The development of new drugs for use in obstetrics is long overdue. Maternal and perinatal disease counts for approximately 7% of global disease, yet fewer than 5% of the number of drugs being developed to combat cardiovascular disease are designed to help new mothers and pregnant women.
Our research is developing new obstetric therapies. We have also worked with the Royal College of Obstetricians and Gynaecologists (RCOG) to suggest ways that barriers to finding new treatments could be overcome.

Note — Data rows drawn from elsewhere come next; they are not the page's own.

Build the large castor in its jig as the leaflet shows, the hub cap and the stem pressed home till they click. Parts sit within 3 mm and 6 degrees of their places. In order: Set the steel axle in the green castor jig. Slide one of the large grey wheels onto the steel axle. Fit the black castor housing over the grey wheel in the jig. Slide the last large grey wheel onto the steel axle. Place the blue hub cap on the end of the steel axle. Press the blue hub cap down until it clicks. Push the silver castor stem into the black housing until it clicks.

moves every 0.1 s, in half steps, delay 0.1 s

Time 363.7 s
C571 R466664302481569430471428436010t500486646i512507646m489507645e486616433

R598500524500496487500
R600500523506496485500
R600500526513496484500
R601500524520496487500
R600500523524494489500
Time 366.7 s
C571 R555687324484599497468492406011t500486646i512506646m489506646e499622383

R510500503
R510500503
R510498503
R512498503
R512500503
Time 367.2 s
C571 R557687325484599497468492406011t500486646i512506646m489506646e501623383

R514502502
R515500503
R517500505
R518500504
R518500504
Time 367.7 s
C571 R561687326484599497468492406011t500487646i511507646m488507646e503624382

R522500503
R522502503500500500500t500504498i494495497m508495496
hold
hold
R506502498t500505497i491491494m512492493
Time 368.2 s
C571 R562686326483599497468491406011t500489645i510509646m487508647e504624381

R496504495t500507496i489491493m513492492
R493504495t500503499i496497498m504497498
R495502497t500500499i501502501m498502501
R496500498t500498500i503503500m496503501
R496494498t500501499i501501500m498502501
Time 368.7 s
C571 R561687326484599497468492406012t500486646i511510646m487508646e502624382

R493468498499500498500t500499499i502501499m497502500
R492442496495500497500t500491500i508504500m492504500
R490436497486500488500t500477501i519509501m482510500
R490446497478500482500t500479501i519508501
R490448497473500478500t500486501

See the paper here - Developing New Pharmaceutical Treatments for Obstetric Conditions
Developing Maternal and Fetal Adverse Event severity grading criteria
To assess the safety of a potential new therapy, researchers record any Adverse Events (AEs) which occur during clinical trials. To get the most detailed safety data these AEs are usually graded from 1 to 5. Standard criteria exist for grading hundreds of AEs, but these are inadequate and inconsistent for trials of maternal and fetal therapies.
The EVERREST International Adverse Event Consensus Group met for the first time in May 2015 to begin the process of developing standard maternal and fetal AE severity grading criteria. This group includes fetal therapy, obstetric, neonatal, and pharmaceutical industry experts from Europe and the United States. The first set of criteria were adopted by MedDRA, the Medical Dictionary of Regulatory Activities in their updated Version 19.0 in March 2016.